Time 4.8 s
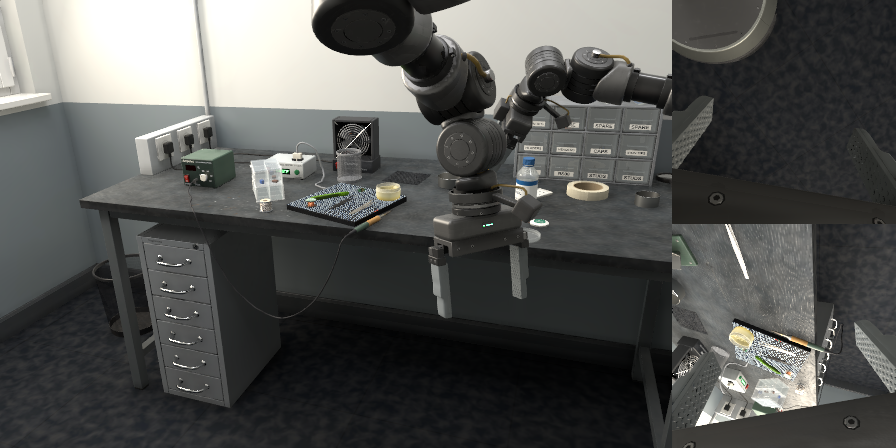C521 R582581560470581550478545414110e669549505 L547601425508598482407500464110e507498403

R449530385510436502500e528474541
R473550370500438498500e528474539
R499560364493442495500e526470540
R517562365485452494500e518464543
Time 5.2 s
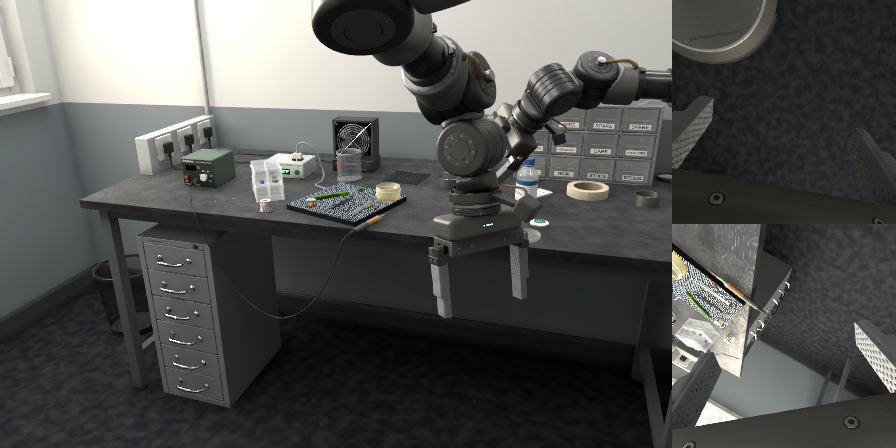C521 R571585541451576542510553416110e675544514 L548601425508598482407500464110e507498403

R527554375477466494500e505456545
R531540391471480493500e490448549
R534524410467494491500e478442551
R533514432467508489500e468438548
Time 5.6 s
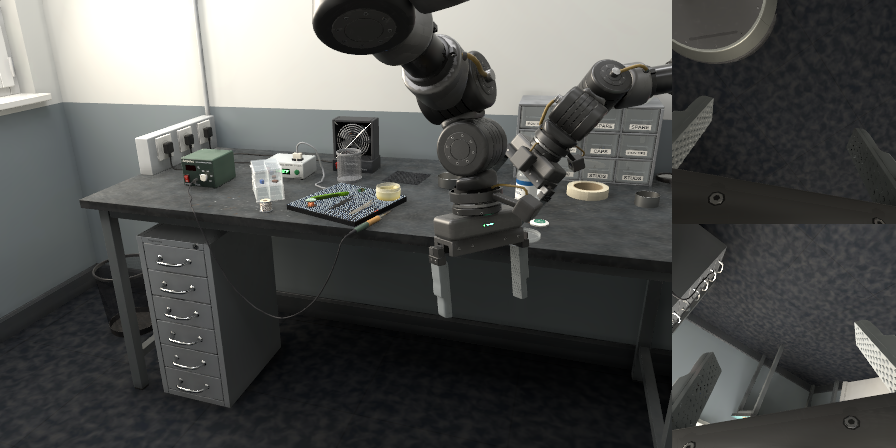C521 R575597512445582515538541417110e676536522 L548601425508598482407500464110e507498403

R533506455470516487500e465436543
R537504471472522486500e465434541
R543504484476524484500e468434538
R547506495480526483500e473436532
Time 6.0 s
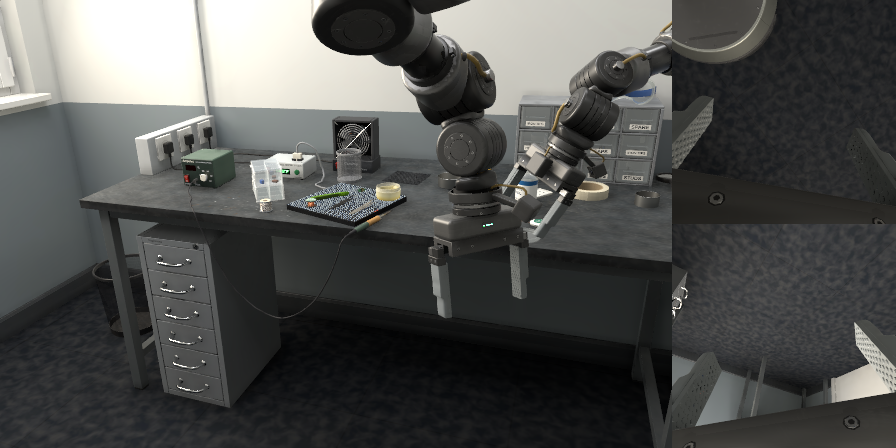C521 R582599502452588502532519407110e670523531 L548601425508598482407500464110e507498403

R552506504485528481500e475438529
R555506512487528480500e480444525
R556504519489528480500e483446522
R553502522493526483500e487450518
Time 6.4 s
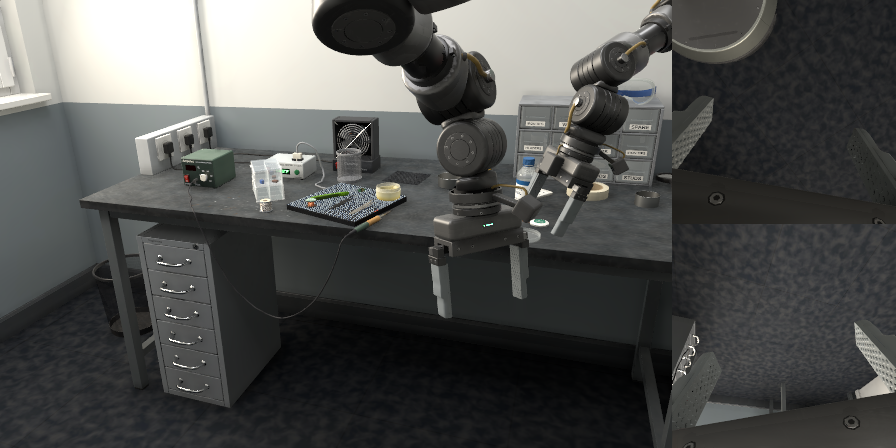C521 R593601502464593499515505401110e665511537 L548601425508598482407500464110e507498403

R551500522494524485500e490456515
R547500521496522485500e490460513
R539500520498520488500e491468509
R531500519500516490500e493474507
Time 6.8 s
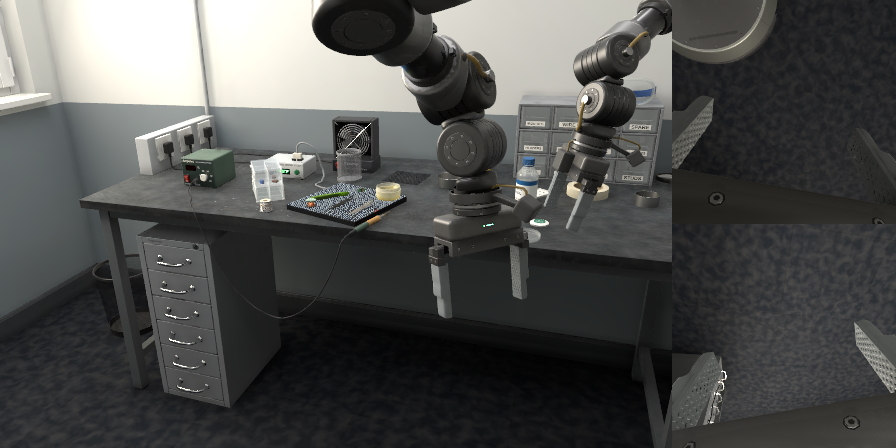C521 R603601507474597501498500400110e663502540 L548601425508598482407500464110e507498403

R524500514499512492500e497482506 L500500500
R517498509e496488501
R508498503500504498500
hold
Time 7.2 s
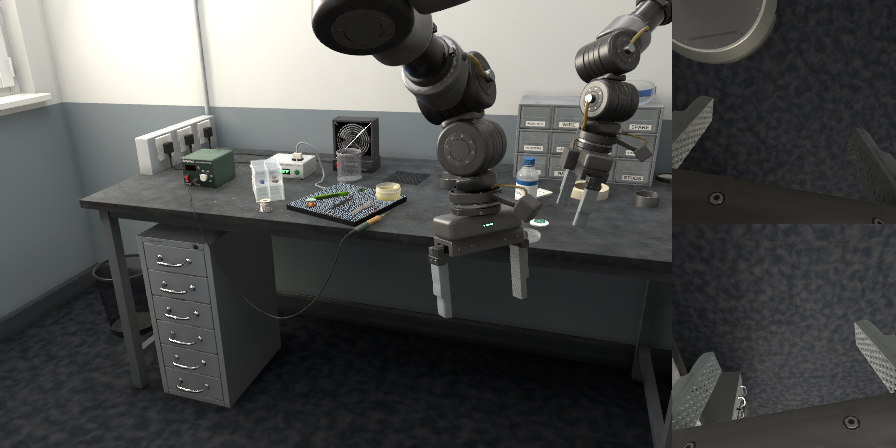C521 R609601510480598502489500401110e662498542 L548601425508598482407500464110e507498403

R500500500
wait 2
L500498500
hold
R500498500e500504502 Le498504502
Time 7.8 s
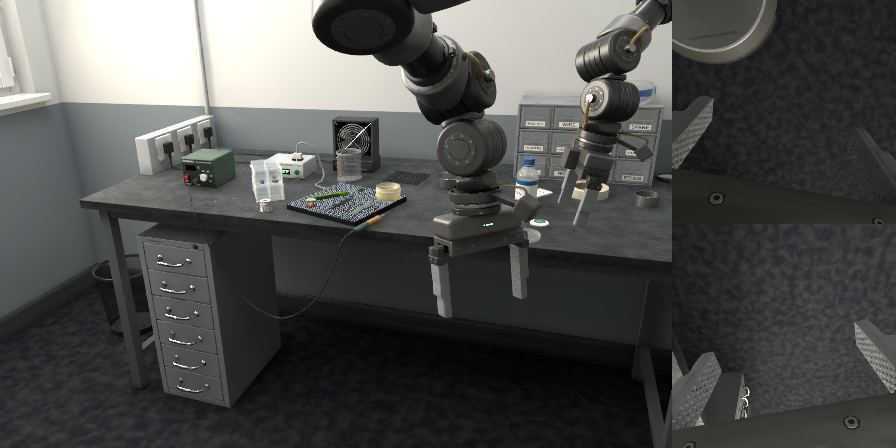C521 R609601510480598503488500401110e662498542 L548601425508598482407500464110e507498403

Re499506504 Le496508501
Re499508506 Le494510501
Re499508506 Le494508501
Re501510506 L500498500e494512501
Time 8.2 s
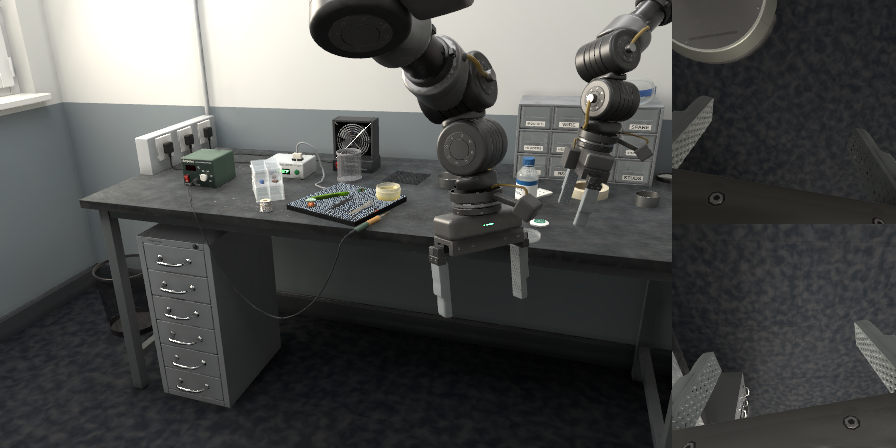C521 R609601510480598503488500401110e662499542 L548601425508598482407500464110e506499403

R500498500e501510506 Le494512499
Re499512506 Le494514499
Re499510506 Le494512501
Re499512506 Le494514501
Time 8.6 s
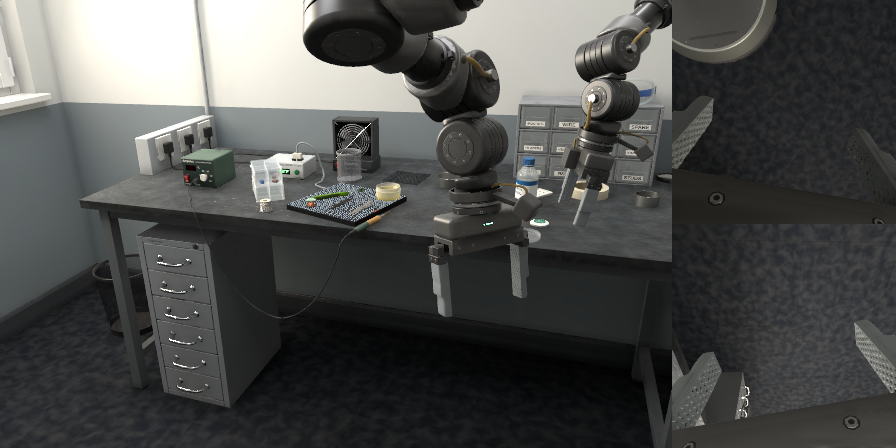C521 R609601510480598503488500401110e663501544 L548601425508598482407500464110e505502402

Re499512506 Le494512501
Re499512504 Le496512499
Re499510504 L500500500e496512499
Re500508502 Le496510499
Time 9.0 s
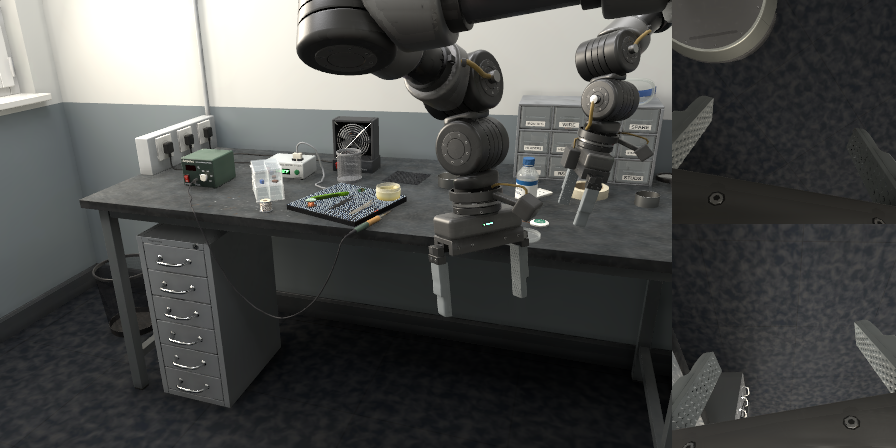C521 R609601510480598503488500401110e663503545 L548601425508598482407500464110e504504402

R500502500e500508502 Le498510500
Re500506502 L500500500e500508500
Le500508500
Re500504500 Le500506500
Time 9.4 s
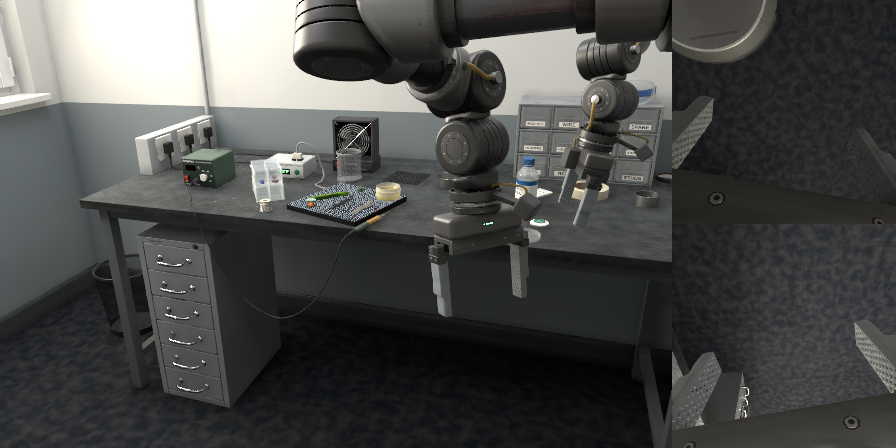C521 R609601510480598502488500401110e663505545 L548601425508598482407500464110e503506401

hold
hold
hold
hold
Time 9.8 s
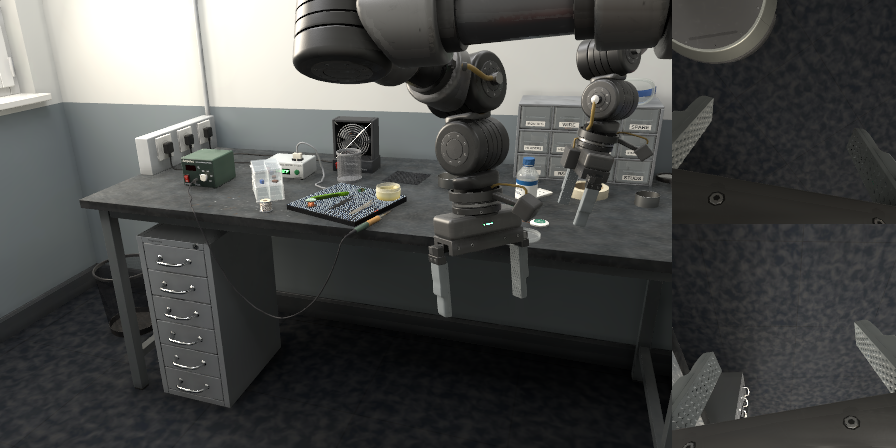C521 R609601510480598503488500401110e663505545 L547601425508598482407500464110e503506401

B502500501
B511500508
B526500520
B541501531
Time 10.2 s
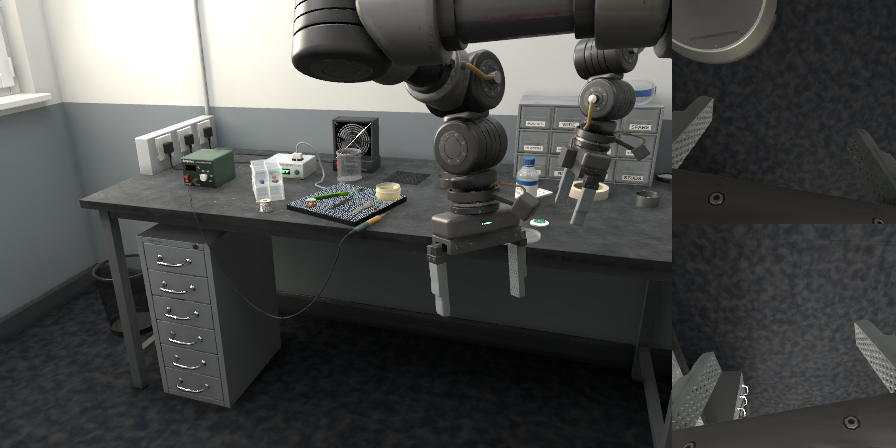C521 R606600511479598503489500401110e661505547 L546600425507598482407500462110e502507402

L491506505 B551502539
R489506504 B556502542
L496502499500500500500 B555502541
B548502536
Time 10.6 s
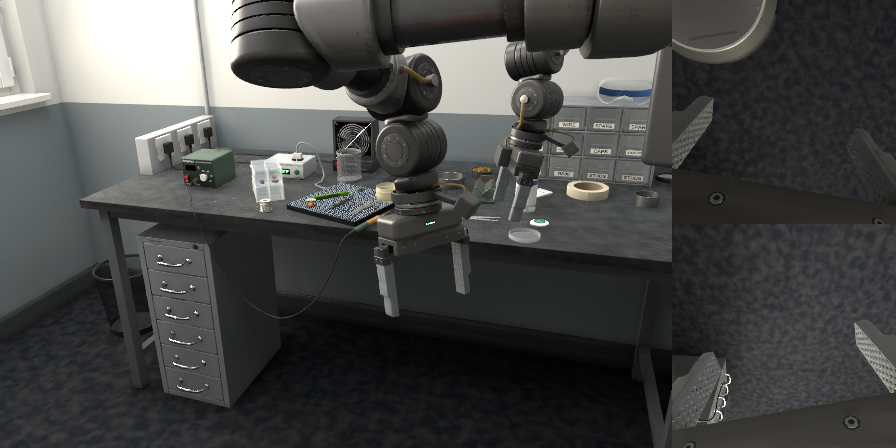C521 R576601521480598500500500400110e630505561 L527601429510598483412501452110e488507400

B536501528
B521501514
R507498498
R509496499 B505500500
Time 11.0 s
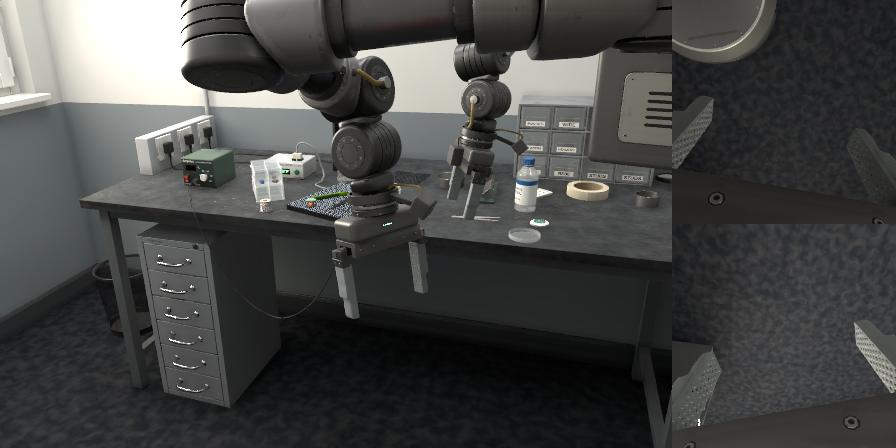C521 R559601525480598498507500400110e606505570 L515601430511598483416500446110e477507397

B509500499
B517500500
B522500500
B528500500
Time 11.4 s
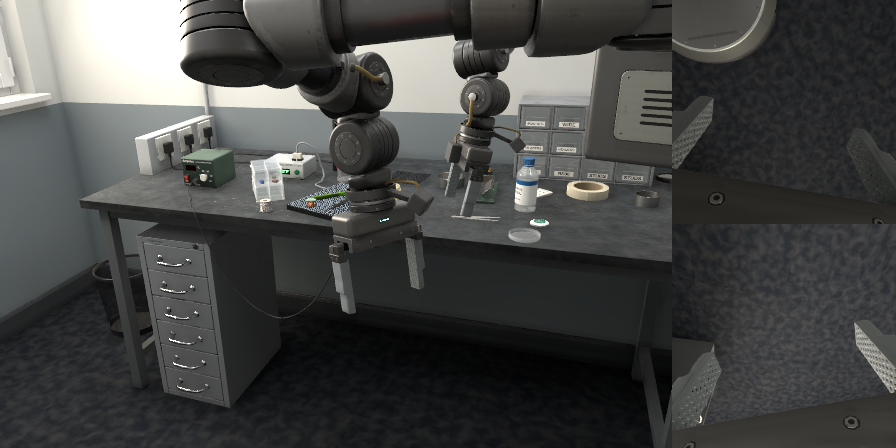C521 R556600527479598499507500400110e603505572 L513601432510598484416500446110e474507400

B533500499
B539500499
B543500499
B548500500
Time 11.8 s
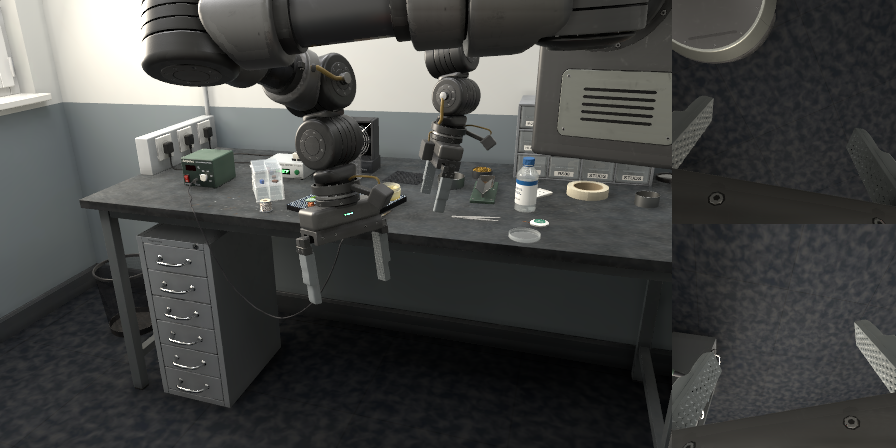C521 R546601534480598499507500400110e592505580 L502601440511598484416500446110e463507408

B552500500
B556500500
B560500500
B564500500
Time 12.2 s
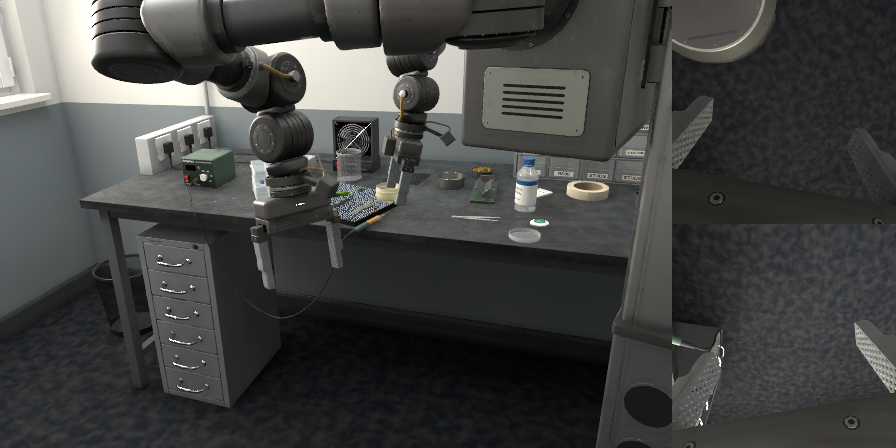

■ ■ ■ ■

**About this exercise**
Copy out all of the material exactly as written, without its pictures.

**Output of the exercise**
Time 4.8 s
C521 R582581560470581550478545414110e669549505 L547601425508598482407500464110e507498403

R449530385510436502500e528474541
R473550370500438498500e528474539
R499560364493442495500e526470540
R517562365485452494500e518464543
Time 5.2 s
C521 R571585541451576542510553416110e675544514 L548601425508598482407500464110e507498403

R527554375477466494500e505456545
R531540391471480493500e490448549
R534524410467494491500e478442551
R533514432467508489500e468438548
Time 5.6 s
C521 R575597512445582515538541417110e676536522 L548601425508598482407500464110e507498403

R533506455470516487500e465436543
R537504471472522486500e465434541
R543504484476524484500e468434538
R547506495480526483500e473436532
Time 6.0 s
C521 R582599502452588502532519407110e670523531 L548601425508598482407500464110e507498403

R552506504485528481500e475438529
R555506512487528480500e480444525
R556504519489528480500e483446522
R553502522493526483500e487450518
Time 6.4 s
C521 R593601502464593499515505401110e665511537 L548601425508598482407500464110e507498403

R551500522494524485500e490456515
R547500521496522485500e490460513
R539500520498520488500e491468509
R531500519500516490500e493474507
Time 6.8 s
C521 R603601507474597501498500400110e663502540 L548601425508598482407500464110e507498403

R524500514499512492500e497482506 L500500500
R517498509e496488501
R508498503500504498500
hold
Time 7.2 s
C521 R609601510480598502489500401110e662498542 L548601425508598482407500464110e507498403

R500500500
wait 2
L500498500
hold
R500498500e500504502 Le498504502
Time 7.8 s
C521 R609601510480598503488500401110e662498542 L548601425508598482407500464110e507498403

Re499506504 Le496508501
Re499508506 Le494510501
Re499508506 Le494508501
Re501510506 L500498500e494512501
Time 8.2 s
C521 R609601510480598503488500401110e662499542 L548601425508598482407500464110e506499403

R500498500e501510506 Le494512499
Re499512506 Le494514499
Re499510506 Le494512501
Re499512506 Le494514501
Time 8.6 s
C521 R609601510480598503488500401110e663501544 L548601425508598482407500464110e505502402

Re499512506 Le494512501
Re499512504 Le496512499
Re499510504 L500500500e496512499
Re500508502 Le496510499
Time 9.0 s
C521 R609601510480598503488500401110e663503545 L548601425508598482407500464110e504504402

R500502500e500508502 Le498510500
Re500506502 L500500500e500508500
Le500508500
Re500504500 Le500506500
Time 9.4 s
C521 R609601510480598502488500401110e663505545 L548601425508598482407500464110e503506401

hold
hold
hold
hold
Time 9.8 s
C521 R609601510480598503488500401110e663505545 L547601425508598482407500464110e503506401

B502500501
B511500508
B526500520
B541501531
Time 10.2 s
C521 R606600511479598503489500401110e661505547 L546600425507598482407500462110e502507402

L491506505 B551502539
R489506504 B556502542
L496502499500500500500 B555502541
B548502536
Time 10.6 s
C521 R576601521480598500500500400110e630505561 L527601429510598483412501452110e488507400

B536501528
B521501514
R507498498
R509496499 B505500500
Time 11.0 s
C521 R559601525480598498507500400110e606505570 L515601430511598483416500446110e477507397

B509500499
B517500500
B522500500
B528500500
Time 11.4 s
C521 R556600527479598499507500400110e603505572 L513601432510598484416500446110e474507400

B533500499
B539500499
B543500499
B548500500
Time 11.8 s
C521 R546601534480598499507500400110e592505580 L502601440511598484416500446110e463507408

B552500500
B556500500
B560500500
B564500500
Time 12.2 s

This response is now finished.